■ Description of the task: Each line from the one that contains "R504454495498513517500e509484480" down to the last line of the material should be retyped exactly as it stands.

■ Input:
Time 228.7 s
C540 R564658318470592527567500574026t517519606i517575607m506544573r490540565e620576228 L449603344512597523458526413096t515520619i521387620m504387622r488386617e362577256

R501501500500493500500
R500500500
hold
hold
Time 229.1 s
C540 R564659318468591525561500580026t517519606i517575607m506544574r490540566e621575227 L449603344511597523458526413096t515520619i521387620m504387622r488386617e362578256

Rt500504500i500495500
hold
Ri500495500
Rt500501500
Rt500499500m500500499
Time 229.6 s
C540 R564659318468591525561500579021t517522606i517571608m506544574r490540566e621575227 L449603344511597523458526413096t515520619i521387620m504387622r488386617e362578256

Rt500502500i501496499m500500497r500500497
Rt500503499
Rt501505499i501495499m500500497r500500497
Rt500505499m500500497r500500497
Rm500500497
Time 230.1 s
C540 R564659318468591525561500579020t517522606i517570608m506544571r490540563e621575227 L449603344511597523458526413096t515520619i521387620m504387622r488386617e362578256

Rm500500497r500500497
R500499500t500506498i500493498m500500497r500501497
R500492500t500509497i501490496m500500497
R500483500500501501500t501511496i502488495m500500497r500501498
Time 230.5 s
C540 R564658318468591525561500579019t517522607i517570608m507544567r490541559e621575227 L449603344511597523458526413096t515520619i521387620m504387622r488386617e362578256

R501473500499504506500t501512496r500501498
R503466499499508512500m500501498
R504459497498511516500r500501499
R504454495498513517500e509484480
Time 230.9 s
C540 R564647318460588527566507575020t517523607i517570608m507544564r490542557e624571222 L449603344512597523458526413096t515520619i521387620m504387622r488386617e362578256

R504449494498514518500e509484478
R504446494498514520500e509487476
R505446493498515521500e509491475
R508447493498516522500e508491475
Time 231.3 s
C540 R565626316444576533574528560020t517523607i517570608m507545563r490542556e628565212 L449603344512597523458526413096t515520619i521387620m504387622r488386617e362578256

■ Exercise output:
R504454495498513517500e509484480
Time 230.9 s
C540 R564647318460588527566507575020t517523607i517570608m507544564r490542557e624571222 L449603344512597523458526413096t515520619i521387620m504387622r488386617e362578256

R504449494498514518500e509484478
R504446494498514520500e509487476
R505446493498515521500e509491475
R508447493498516522500e508491475
Time 231.3 s
C540 R565626316444576533574528560020t517523607i517570608m507545563r490542556e628565212 L449603344512597523458526413096t515520619i521387620m504387622r488386617e362578256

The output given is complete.